The court distinguished Barclays Bank Plc v Unicredit Bank AG (formerly Bayerische Hypo-und Vereinsbank AG) [2014] EWCA Civ 302, in which the fact that the bank had only regarded its own commercial interests in refusing consent to an early termination of derivative transactions was found to be reasonable. In Unicredit, the clause required consent to be determined in a "commercially reasonable manner" and the nature of the reasonableness test was by reference to Wednesbury unreasonableness or a form of Braganzaduty, i.e. a test of rationality as opposed to the common law, reasonable person test. The key points of distinction made were as follows:
- In the instant case, the court saw no basis for a Wednesbury reasonableness test, given that the wording of the Clause followed the landlord and tenant-type clause (per Mount Eden, which applied a reasonable person test) and was different to the wording of the clause in Unicredit.

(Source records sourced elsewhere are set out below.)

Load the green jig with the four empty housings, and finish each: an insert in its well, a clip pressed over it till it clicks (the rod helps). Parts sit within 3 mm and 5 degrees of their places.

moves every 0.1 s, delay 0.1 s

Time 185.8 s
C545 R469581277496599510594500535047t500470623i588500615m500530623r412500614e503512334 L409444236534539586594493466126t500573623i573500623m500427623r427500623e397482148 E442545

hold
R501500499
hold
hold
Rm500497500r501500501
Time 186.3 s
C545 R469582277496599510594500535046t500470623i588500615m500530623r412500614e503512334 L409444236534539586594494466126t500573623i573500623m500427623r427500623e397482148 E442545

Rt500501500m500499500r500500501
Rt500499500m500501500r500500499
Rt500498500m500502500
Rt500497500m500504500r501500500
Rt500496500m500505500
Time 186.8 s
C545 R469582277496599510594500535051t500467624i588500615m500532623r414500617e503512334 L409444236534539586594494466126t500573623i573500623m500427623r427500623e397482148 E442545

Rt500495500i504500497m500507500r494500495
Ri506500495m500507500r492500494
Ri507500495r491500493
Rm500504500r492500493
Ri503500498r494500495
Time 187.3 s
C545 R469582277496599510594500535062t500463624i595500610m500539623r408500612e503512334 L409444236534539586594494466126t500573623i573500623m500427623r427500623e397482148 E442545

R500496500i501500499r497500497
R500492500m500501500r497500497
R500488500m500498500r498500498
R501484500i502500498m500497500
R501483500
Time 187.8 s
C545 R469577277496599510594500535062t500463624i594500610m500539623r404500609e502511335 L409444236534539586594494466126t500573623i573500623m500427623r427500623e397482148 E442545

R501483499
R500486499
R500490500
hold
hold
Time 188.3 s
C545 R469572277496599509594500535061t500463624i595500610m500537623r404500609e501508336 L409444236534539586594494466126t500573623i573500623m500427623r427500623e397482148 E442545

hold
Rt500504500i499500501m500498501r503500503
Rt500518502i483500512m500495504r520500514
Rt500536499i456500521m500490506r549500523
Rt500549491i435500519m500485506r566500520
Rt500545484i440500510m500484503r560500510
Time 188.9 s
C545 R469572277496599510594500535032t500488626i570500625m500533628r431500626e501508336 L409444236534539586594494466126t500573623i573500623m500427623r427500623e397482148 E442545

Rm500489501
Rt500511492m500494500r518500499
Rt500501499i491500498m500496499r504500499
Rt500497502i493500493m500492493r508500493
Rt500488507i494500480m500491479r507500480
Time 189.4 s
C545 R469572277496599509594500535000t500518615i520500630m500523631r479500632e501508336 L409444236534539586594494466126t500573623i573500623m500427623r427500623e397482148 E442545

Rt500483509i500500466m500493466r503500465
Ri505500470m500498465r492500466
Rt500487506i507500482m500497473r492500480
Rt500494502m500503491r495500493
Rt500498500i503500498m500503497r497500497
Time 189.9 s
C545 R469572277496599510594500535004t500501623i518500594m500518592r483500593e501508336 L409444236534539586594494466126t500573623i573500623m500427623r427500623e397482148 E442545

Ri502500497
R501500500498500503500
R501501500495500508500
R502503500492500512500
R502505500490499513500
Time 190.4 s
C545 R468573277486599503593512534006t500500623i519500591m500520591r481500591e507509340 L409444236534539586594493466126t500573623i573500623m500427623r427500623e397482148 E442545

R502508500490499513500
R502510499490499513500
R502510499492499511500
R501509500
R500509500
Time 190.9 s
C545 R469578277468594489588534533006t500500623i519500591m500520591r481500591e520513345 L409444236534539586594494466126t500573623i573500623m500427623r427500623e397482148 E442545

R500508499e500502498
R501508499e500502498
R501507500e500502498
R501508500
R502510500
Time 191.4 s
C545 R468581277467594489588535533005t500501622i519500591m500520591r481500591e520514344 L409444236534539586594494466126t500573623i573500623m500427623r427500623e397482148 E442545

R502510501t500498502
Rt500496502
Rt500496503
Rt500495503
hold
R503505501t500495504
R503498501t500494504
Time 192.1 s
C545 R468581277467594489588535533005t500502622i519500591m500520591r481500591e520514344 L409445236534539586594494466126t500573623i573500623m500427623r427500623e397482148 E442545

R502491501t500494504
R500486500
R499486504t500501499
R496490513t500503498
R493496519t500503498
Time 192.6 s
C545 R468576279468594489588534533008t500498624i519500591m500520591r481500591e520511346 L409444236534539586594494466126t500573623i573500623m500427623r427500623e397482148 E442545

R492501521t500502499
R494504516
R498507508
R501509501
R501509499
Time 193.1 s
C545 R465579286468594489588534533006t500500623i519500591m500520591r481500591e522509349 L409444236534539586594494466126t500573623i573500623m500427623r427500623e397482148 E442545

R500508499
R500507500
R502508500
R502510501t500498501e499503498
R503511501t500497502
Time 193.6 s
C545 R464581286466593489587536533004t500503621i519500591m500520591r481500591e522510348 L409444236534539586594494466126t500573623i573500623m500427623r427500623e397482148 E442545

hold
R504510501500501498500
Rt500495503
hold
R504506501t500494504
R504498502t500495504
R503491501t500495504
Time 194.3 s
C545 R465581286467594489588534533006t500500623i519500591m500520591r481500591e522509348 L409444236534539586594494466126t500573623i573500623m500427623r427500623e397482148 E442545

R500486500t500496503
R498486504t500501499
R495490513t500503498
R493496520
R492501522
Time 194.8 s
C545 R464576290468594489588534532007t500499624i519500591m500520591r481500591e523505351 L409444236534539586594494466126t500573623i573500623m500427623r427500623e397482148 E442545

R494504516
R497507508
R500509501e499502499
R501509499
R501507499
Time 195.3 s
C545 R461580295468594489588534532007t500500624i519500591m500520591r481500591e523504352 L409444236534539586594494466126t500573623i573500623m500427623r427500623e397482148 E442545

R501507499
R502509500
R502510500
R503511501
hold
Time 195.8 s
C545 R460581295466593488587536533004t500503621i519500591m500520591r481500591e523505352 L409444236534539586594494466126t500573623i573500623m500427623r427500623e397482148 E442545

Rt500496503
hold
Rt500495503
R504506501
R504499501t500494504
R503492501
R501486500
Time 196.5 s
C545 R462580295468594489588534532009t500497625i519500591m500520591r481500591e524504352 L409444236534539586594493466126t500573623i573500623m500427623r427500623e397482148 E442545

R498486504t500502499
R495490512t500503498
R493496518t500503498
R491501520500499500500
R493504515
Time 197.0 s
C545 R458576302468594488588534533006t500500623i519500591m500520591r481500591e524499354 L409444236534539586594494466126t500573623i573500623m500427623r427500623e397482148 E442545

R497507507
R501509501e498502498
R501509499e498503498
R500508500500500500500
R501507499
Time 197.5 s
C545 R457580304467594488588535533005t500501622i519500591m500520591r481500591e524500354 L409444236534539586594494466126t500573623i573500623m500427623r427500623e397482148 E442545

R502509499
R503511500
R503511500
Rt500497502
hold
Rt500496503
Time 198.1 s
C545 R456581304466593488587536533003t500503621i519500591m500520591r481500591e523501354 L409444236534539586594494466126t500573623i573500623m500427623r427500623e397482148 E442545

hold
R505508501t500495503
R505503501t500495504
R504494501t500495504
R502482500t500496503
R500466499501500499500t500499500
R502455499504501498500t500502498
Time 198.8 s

- Further, the court noted that the discretion considered by the Court of Appeal in Unicredit concerned the process or manner of the determination of whether to consent to the early termination, by contrast to the Clause in this case, which was about outcome.
The court noted that the Clause did not qualify or define its object or target in respect of the reasonableness of the refusal in any way, but stated it was "very hard to see why the scope of the [Clause] should go any further than a concern which [sic] the aim of permitting disposal of the [Property] at a proper price". In this context, the court held that the Bank's reasons for refusing the sale had no connection with the aim of getting a sale at a proper value at all. Although the proposed sale would have left a shortfall, the court noted that the value of the Property at the time of the Settlement Agreement was "very considerably" less than the outstanding indebtedness. As such there was no expectation at that time that a potential sale of the Property would pay off the entirety of the outstanding loan and so the position had not really changed. The court commented that, although the Bank's desire for more security was about the loan and its relationship with its debtors, that did not stop it from being a collateral purpose as the decision in Mount Eden made clear.
Accordingly, the court held that the disputed Clause should be construed so that the reasonableness of the discretion exercised by the Bank was determined by reference to whether the proposed sale was "at fair market value and at arm's length". The court did not accept that the reasonableness criteria in that context was limited to ensuring that the Bank acted in a Wednesbury reasonable or rational way in reaching its decision. Consequently, upon the facts of the case, the Bank's refusal to the sale was deemed unreasonable.